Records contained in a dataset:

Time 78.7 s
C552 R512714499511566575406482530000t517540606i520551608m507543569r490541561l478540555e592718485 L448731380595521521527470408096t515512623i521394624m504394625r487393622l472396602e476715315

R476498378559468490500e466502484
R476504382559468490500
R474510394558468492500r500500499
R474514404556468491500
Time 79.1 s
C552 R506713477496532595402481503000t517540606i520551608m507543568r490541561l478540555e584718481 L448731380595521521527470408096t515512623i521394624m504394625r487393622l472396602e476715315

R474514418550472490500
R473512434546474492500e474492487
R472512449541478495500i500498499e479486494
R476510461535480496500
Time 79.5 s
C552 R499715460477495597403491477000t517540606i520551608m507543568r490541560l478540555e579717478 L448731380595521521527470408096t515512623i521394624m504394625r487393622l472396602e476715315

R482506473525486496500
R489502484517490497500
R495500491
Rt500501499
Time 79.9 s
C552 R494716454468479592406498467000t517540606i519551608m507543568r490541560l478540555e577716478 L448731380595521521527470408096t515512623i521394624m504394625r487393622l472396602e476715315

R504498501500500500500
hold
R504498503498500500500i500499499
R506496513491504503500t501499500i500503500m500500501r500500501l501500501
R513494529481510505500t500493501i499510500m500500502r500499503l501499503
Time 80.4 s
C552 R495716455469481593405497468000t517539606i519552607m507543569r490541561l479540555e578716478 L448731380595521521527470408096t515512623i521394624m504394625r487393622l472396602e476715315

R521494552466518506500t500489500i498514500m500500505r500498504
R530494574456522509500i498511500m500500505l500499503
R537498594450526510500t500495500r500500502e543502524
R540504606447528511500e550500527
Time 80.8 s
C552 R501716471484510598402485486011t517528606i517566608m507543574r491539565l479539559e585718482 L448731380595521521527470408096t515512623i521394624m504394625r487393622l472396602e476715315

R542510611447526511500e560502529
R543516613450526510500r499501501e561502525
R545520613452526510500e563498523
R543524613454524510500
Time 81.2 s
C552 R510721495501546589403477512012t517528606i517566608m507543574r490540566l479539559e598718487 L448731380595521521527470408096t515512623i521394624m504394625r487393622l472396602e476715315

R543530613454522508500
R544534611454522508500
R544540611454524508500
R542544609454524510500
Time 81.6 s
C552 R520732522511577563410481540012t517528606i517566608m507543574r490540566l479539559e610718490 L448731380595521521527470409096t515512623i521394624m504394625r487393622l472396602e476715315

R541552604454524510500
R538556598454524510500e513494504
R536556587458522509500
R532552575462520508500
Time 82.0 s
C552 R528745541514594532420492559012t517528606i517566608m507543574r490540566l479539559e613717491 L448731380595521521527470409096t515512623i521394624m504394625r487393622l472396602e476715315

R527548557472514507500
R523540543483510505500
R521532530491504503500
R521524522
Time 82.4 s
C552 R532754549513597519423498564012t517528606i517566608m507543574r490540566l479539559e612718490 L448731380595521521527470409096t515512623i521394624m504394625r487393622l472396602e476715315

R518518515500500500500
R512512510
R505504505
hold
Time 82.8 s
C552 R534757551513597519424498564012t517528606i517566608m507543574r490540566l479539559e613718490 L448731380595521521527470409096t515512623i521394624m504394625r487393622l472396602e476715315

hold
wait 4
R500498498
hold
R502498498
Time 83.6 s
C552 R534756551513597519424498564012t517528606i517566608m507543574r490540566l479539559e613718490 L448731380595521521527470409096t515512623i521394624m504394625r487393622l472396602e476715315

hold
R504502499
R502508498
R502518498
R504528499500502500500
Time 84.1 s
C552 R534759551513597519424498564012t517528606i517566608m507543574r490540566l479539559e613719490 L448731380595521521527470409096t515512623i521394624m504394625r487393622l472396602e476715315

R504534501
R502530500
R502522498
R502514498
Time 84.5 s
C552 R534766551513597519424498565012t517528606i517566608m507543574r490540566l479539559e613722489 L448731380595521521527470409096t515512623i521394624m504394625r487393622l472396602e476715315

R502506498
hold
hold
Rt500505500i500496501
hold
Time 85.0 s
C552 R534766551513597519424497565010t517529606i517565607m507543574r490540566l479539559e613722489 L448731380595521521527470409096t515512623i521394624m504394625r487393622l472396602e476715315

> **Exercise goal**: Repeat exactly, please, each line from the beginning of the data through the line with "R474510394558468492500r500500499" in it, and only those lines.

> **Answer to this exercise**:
Time 78.7 s
C552 R512714499511566575406482530000t517540606i520551608m507543569r490541561l478540555e592718485 L448731380595521521527470408096t515512623i521394624m504394625r487393622l472396602e476715315

R476498378559468490500e466502484
R476504382559468490500
R474510394558468492500r500500499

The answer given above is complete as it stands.